Мы с Лешкой усмехнулись с полным взаимопониманием. По глазам нашим, что ли, шеф читал? Во всяком случае, он часто проделывал подобные штучки: вроде бы не слушал сотрудника, а потом раскладывал его речь по тезисам, или, что еще круче, — вроде бы и не смотрел в наши сочинения, как вдруг начинал с полным знанием предмета обсуждать написанное и никогда не ошибался в деталях. Иногда мне казалось, что ему достаточно просто положить руку на уголовное дело, чтобы тут же рассказать его содержание в подробностях; особенно этот его дар производил впечатление на фоне некоторых молодых руководителей, которые по три раза перечитывали полстраницы текста, а, потом путались в словах.
— Я тебе вчера забыл протокол отдать, карасевского охранника. Машинально сунул в папку, да так и умыкнул домой.
Он положил передо мной протокол допроса Горобца Валентина Ивановича, семьдесят восьмого года рождения, уроженца Пскова. Ах… ну да, господин Карасев же у нас родом был из Пскова, и, похоже, активно трудоустраивал в Питере молодое псковское население, причем предпочтение явно отдавалось развитым мышцам перед развитым интеллектом. Я пробежала текст глазами; Валентин Иванович говорил, что они въехали во двор, второй охранник вышел из машины и отправился проверять парадную, проверив, позвонил ему на трубку и сказал, что можно идти; они с Карасевым вышли из машины, и в этот момент на улице возле арки притормозила машина, из нее высунулся человек, прицельно выстрелил в Карасева, и киллеры рванули с места. Горобец четко называл номер машины, из которой стрелял киллер, и даже описывал царапину на правом крыле «ауди».
— Я вчера даже встал на место, откуда этот обморок видел машину. Там же, помнишь, широченная арка…
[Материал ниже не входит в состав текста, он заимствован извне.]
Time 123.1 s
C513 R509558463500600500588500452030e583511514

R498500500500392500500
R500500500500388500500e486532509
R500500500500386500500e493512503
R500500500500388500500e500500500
— Ну конечно, я тоже перепроверила.
Ход мыслей, моих и Лешкиных, был примерно одинаков: охранник запомнил номер машины, проезжавшей мимо двора, и надо было проверить, возможно ли, наблюдая за машиной сбоку, разглядеть ее номер. Я втихаря постояла около карасевской машины, разглядывая проезжавшие по улице машины, и пришла к выводу, что можно. Въезд во двор дома сталинской постройки осуществлялся через такой широкий проем, что его и аркой-то назвать трудно. Из двора открывается очень хороший обзор.
— Удивляешься, как при таком внимательном охраннике Карасева грохнули? — спросил Лешка, внимательно следивший за мной во время чтения протокола.
— Да нет; я вчера этого шкафа хорошо разглядела, у него на лице написаны все его мысли со дня рождения. Его просто не хватило на то, чтобы и покушение предотвратить, и номер машины запомнить, — я дочитала протокол до конца и ткнула пальцем в последнюю строчку. — А это что такое?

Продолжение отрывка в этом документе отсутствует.